Referenced by img_logan(), and img_patlak().

fpetintegrate()

int fpetintegrate	(	float *	x1,
		float *	x2,
		float *	y,
		int	nr,
		float *	newyi,
		float *	newyii )

Calculates integrals of PET data at frame end times. Float version of petintegrate().

Data does not have to be continuous, but it must be increasing in time. For faster performance in repetitive calls, allocate memory for integral[] even if it is not needed.
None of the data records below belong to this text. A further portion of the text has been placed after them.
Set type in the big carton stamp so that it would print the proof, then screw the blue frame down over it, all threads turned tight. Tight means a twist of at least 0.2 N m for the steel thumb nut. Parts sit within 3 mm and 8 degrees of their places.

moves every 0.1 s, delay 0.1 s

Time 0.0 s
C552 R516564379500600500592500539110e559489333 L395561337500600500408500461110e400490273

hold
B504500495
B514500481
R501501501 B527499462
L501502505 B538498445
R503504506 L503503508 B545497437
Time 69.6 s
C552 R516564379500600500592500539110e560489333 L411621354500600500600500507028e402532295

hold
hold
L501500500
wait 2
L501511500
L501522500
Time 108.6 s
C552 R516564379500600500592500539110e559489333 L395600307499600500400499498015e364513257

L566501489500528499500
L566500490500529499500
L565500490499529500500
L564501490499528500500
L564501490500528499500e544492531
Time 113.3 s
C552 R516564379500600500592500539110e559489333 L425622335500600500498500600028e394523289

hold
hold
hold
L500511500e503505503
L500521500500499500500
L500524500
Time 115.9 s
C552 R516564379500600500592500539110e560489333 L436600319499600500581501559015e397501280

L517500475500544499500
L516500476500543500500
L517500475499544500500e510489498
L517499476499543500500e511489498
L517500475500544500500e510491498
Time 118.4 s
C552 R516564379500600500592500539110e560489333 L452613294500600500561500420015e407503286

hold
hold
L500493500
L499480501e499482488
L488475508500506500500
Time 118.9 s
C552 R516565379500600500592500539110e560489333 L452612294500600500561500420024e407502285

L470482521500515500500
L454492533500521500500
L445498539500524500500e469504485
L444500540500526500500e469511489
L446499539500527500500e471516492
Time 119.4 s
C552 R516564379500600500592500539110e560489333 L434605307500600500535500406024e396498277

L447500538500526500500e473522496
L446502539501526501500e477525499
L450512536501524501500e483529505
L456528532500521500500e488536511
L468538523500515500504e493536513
If x1[0] is >0 AND x1[0] is <=(x2[0]-x1[0]), then the beginning is interpolated from (0, 0) to (x1[0], y1[0]*x1[0]/x) where x is midtime of the first frame.

Returns

Returns 0 if ok.

See also

petintegrate, finterpolate, fintegrate, finterpolate4pet, fpetintegrate2fe

Parameters

x1	Array of frame start times
x2	Array of frame end times
y	Array of y values (avg during each frame)
nr	Nr of frames
newyi	Output: integral values at frame end times, or NULL
newyii	Output: 2nd integral values at frame end times, or NULL

Definition at line 418 of file integr.c.

  {
  int i, allocated=0;
  float *ti, x, a;
 
 
  /* Check that data is increasing in time and is not (much) overlapping */
  if(nr<1 || x1[0]<0) return 1;
  for(i=0; i<nr; i++) if(x2[i]<x1[i]) return 2;
  for(i=1; i<nr; i++) if(x1[i]<=x1[i-1]) return 3;
 
  /* Allocate memory for temp data, if necessary */
  if(newyi==NULL) {
    allocated=1;
    ti=(float*)malloc(nr*sizeof(float)); if(ti==NULL) return 4;
  } else
    ti=newyi;
 
  /* Calculate the integral at the end of first frame */
  ti[0]=(x2[0]-x1[0])*y[0];
  /* If frame does not start at 0 time, add the area in the beginning */
  /* But only if the gap in the beginning is less than the lenght of the 
     first frame */
  if(x1[0]>0) {
    if(x1[0]<=x2[0]-x1[0]) {
       x=(x1[0]+x2[0])/2.0; 
       a=(x1[0]*(y[0]/x)*x1[0])/2.0; 
       ti[0]+=a;
    }
  }
 
  /* Calculate integrals at the ends of following frames */
  for(i=1; i<nr; i++) {
    /* Add the area of this frame to the previous integral */
    a=(x2[i]-x1[i])*y[i]; ti[i]=ti[i-1]+a;
    /* Check whether frames are contiguous */
    if(x1[i]==x2[i-1]) continue;
    /* When not, calculate the area of an imaginary frame */
    x=(x1[i]+x2[i-1])/2.0;
    a=(x1[i]-x2[i-1])*
      (y[i]-(y[i]-y[i-1])*(x2[i]+x1[i]-2.0*x)/(x2[i]+x1[i]-x2[i-1]-x1[i-1]));
    ti[i]+=a;
  }
 
  /* Copy integrals to output if required */
  if(allocated) for(i=0; i<nr; i++) newyi[i]=ti[i];
 
  /* Calculate 2nd integrals if required */
  if(newyii!=NULL) {
    newyii[0]=x2[0]*ti[0]/2.0;
    for(i=1; i<nr; i++)
      newyii[i]=newyii[i-1]+(x2[i]-x2[i-1])*(ti[i-1]+ti[i])/2.0;
  }
  
  /* Free memory */
  if(allocated) free((char*)ti);
 
  return 0;
}

fpetintegrate2fe()

int fpetintegrate2fe	(	float *	x1,
		float *	x2,
		float *	y,
		int	nr,
		float *	e,
		float *	ie,
		float *	iie )

Integrate PET TAC data to frame end times. Float version of petintegrate2fe().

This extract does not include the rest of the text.